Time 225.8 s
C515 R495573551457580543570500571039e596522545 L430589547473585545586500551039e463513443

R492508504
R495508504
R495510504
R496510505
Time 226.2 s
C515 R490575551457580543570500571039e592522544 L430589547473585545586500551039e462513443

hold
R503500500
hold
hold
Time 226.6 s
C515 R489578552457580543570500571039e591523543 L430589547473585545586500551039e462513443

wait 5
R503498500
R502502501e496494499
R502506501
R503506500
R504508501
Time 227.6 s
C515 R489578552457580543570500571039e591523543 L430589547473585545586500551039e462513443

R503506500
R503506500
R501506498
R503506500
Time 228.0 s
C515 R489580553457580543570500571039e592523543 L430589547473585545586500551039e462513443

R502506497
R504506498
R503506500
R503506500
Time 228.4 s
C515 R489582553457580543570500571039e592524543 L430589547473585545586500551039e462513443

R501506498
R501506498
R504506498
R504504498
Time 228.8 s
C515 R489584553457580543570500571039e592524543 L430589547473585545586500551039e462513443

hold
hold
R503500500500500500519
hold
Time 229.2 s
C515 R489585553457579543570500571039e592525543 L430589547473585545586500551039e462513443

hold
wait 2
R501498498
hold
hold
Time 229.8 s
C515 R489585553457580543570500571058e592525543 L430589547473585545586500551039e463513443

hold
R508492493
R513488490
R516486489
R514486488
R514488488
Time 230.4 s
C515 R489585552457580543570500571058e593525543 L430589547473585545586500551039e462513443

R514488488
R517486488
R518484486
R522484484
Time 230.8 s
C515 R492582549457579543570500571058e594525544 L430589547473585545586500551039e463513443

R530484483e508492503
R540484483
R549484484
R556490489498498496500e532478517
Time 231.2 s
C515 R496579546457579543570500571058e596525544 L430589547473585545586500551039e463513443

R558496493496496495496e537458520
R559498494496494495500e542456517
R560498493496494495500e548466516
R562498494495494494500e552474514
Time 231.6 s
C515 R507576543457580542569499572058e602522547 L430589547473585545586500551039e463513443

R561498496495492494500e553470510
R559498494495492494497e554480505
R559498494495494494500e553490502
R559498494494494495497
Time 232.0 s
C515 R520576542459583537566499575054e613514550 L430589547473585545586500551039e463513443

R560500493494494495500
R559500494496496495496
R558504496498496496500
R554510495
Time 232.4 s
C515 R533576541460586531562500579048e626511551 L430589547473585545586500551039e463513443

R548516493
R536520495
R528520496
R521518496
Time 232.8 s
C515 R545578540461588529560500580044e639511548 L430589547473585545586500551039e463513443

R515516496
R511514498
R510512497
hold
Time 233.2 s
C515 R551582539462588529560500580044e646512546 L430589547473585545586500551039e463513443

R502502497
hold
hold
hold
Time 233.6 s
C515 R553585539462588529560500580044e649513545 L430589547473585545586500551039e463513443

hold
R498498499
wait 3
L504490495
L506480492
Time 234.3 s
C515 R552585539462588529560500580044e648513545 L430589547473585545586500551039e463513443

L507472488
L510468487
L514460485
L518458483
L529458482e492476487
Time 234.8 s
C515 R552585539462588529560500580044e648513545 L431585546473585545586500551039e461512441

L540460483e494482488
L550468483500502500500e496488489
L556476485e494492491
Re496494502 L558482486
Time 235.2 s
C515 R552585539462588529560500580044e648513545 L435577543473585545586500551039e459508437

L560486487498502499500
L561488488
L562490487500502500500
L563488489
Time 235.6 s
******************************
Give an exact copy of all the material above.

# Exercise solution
Time 225.8 s
C515 R495573551457580543570500571039e596522545 L430589547473585545586500551039e463513443

R492508504
R495508504
R495510504
R496510505
Time 226.2 s
C515 R490575551457580543570500571039e592522544 L430589547473585545586500551039e462513443

hold
R503500500
hold
hold
Time 226.6 s
C515 R489578552457580543570500571039e591523543 L430589547473585545586500551039e462513443

wait 5
R503498500
R502502501e496494499
R502506501
R503506500
R504508501
Time 227.6 s
C515 R489578552457580543570500571039e591523543 L430589547473585545586500551039e462513443

R503506500
R503506500
R501506498
R503506500
Time 228.0 s
C515 R489580553457580543570500571039e592523543 L430589547473585545586500551039e462513443

R502506497
R504506498
R503506500
R503506500
Time 228.4 s
C515 R489582553457580543570500571039e592524543 L430589547473585545586500551039e462513443

R501506498
R501506498
R504506498
R504504498
Time 228.8 s
C515 R489584553457580543570500571039e592524543 L430589547473585545586500551039e462513443

hold
hold
R503500500500500500519
hold
Time 229.2 s
C515 R489585553457579543570500571039e592525543 L430589547473585545586500551039e462513443

hold
wait 2
R501498498
hold
hold
Time 229.8 s
C515 R489585553457580543570500571058e592525543 L430589547473585545586500551039e463513443

hold
R508492493
R513488490
R516486489
R514486488
R514488488
Time 230.4 s
C515 R489585552457580543570500571058e593525543 L430589547473585545586500551039e462513443

R514488488
R517486488
R518484486
R522484484
Time 230.8 s
C515 R492582549457579543570500571058e594525544 L430589547473585545586500551039e463513443

R530484483e508492503
R540484483
R549484484
R556490489498498496500e532478517
Time 231.2 s
C515 R496579546457579543570500571058e596525544 L430589547473585545586500551039e463513443

R558496493496496495496e537458520
R559498494496494495500e542456517
R560498493496494495500e548466516
R562498494495494494500e552474514
Time 231.6 s
C515 R507576543457580542569499572058e602522547 L430589547473585545586500551039e463513443

R561498496495492494500e553470510
R559498494495492494497e554480505
R559498494495494494500e553490502
R559498494494494495497
Time 232.0 s
C515 R520576542459583537566499575054e613514550 L430589547473585545586500551039e463513443

R560500493494494495500
R559500494496496495496
R558504496498496496500
R554510495
Time 232.4 s
C515 R533576541460586531562500579048e626511551 L430589547473585545586500551039e463513443

R548516493
R536520495
R528520496
R521518496
Time 232.8 s
C515 R545578540461588529560500580044e639511548 L430589547473585545586500551039e463513443

R515516496
R511514498
R510512497
hold
Time 233.2 s
C515 R551582539462588529560500580044e646512546 L430589547473585545586500551039e463513443

R502502497
hold
hold
hold
Time 233.6 s
C515 R553585539462588529560500580044e649513545 L430589547473585545586500551039e463513443

hold
R498498499
wait 3
L504490495
L506480492
Time 234.3 s
C515 R552585539462588529560500580044e648513545 L430589547473585545586500551039e463513443

L507472488
L510468487
L514460485
L518458483
L529458482e492476487
Time 234.8 s
C515 R552585539462588529560500580044e648513545 L431585546473585545586500551039e461512441

L540460483e494482488
L550468483500502500500e496488489
L556476485e494492491
Re496494502 L558482486
Time 235.2 s
C515 R552585539462588529560500580044e648513545 L435577543473585545586500551039e459508437

L560486487498502499500
L561488488
L562490487500502500500
L563488489
Time 235.6 s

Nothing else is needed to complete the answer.